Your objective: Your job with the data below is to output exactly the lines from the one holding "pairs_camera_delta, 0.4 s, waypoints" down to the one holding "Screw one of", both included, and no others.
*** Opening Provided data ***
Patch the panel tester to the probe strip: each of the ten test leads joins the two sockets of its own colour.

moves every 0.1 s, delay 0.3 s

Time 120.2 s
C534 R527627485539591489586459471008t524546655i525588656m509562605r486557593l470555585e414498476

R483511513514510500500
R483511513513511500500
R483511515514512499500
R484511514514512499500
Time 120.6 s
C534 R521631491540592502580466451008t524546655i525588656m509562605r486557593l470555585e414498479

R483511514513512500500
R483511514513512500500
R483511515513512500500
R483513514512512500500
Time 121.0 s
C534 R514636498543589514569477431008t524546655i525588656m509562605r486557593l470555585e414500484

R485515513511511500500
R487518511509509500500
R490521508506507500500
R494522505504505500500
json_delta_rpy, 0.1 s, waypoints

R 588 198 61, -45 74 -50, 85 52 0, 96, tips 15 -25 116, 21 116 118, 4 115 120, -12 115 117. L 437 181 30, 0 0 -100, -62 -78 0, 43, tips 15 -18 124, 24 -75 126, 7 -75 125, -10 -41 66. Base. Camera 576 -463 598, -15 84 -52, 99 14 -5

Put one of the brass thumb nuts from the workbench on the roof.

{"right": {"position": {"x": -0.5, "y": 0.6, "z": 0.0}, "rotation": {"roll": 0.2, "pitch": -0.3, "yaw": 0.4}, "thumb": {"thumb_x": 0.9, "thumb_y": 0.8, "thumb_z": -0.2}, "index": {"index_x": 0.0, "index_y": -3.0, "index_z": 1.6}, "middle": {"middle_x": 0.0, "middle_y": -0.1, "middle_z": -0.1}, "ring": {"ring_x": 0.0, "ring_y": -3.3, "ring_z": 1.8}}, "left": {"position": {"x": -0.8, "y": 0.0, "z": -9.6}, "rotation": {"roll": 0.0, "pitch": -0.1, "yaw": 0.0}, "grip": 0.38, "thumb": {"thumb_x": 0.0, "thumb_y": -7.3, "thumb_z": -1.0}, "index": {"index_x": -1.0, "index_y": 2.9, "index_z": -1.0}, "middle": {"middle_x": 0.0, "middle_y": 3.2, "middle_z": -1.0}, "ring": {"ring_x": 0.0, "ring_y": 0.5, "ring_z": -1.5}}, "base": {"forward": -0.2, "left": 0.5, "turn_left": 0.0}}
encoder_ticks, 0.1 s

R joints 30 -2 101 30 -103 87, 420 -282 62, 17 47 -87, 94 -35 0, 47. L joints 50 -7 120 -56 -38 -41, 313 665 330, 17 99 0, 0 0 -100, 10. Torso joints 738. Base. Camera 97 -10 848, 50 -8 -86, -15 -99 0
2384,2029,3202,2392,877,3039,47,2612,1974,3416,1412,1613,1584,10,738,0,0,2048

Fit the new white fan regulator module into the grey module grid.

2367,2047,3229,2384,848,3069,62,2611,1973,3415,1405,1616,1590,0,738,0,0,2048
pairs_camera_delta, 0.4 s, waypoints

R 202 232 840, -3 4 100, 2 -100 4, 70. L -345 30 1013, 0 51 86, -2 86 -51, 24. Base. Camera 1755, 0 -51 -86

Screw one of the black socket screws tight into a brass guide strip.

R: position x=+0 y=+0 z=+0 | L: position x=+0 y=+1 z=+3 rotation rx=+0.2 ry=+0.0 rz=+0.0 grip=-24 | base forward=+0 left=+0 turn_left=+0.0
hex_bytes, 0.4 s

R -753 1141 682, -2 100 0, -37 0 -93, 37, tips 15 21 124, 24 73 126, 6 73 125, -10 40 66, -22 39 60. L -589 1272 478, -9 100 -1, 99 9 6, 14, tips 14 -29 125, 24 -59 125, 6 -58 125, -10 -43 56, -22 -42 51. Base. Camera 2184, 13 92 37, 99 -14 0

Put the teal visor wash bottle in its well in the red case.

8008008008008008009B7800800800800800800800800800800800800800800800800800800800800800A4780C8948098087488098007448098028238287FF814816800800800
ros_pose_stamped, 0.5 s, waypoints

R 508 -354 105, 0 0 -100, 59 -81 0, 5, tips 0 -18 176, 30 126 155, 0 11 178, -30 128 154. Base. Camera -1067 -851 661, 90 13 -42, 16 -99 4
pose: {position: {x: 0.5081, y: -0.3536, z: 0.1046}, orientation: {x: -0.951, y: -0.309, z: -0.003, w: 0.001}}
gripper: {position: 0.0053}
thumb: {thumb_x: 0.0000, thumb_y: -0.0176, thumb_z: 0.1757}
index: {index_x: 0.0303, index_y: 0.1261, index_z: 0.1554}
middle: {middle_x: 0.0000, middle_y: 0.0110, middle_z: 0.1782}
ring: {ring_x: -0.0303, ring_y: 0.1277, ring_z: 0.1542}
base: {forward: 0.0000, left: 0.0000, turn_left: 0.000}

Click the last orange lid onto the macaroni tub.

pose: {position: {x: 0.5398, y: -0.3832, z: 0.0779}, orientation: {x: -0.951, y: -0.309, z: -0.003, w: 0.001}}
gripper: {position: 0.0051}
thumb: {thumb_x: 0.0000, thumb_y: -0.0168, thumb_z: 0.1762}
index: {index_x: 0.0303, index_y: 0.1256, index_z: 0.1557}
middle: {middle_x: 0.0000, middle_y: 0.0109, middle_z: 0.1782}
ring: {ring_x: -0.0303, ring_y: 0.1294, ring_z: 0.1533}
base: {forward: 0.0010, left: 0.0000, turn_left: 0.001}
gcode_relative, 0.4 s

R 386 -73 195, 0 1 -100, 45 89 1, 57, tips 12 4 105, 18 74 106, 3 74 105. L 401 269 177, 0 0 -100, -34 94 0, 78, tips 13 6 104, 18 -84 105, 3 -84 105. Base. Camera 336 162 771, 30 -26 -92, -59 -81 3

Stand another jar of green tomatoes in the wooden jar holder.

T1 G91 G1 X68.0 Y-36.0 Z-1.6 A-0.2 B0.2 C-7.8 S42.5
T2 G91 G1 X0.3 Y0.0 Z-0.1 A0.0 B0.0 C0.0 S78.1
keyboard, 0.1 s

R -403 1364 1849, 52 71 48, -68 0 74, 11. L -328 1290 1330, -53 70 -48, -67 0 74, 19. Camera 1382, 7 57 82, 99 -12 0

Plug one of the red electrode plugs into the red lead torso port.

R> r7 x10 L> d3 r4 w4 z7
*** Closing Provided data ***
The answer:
pairs_camera_delta, 0.4 s, waypoints

R 202 232 840, -3 4 100, 2 -100 4, 70. L -345 30 1013, 0 51 86, -2 86 -51, 24. Base. Camera 1755, 0 -51 -86

Screw one of the black socket screws tight into a brass guide strip.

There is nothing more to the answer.